From datasets international_matches.csv and players_22.csv, the notebooks QATAR22_EDA+Data_Preparation.ipynb and Getting_Squads_Stats.ipynb answer the questions listed below. These questions allow us to get an idea of the favorites to win the cup according to statistics.
- National soccer teams with the best offense
- National soccer teams with the best defense
- National soccer team with the best midfield
- Teams with the highest winning percentage
- The best players in Qatar 2022
- The most promising teams
- Is there any advantage to be the local team?
This question is fundamental. The pie chart below highlights that home teams win more than 50% of the home games. This is due to different reasons, e.g., players are more comfortable in familiar surroundings, additional support from a home crowd, home comforts/lack of travel, configuration of the playing area to suit the home team. When the Colombian National Team visits the Maracana stadium to play against Brazil, they tend to lose the match or draw. However, they tend to tie or win when Colombia is local in the Metropolitano stadium. For this reason, to predict the result of the matches from a Machine Learning model, one must define the home team and the visiting team.
The Modeling+Tuning.ipynb notebook aims to train the Machine learning model that will predict the outcome of the World Cup matches. This notebook chooses one ML model to predict the group stage matches and another for the knockout stage. the difference is that the result of the group stage matches can be a loss, a draw, or a win. On the other hand, in the direct elimination stage, there is only defeat or victory. The best model for each stage is chosen among the algorithms:
- Random Forest
- Ada Boost Classifier
- XGB Boost
- Neural Networks
The XGB Boost model presents the best performance in both stages. Therefore it is tuned, validated, and exported as a pipeline to perform easy inferences.

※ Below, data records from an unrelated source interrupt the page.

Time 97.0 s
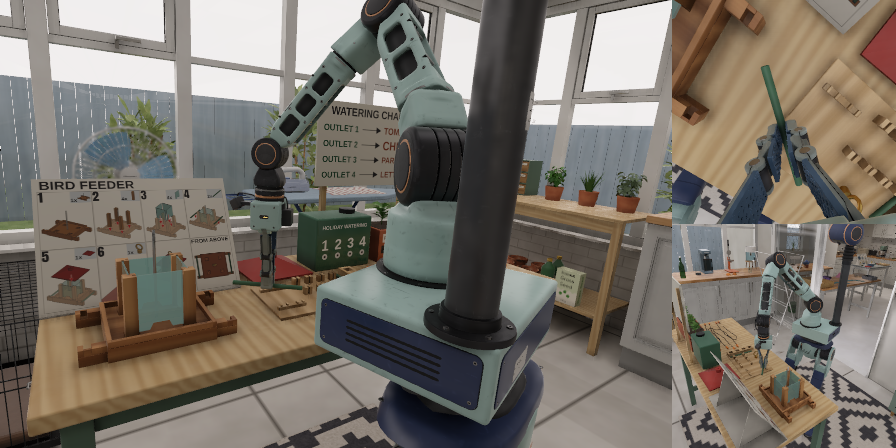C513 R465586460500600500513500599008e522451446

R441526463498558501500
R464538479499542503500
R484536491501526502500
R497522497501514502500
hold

- Confusion matrix of the group stage model tuned and validated
- Confusion matrix of the knockout stage model tuned and validated
Finally, notebook Predictions.ipynb employs the inference datasets and the trained models to predict the World Cup matches and thus find the winner of the World Cup. It is essential to mention that to choose who is the home team in each World Cup match, use dataset squad_stats.csv, which provides the potential of each team; therefore, the team with more significant potential will be the home team.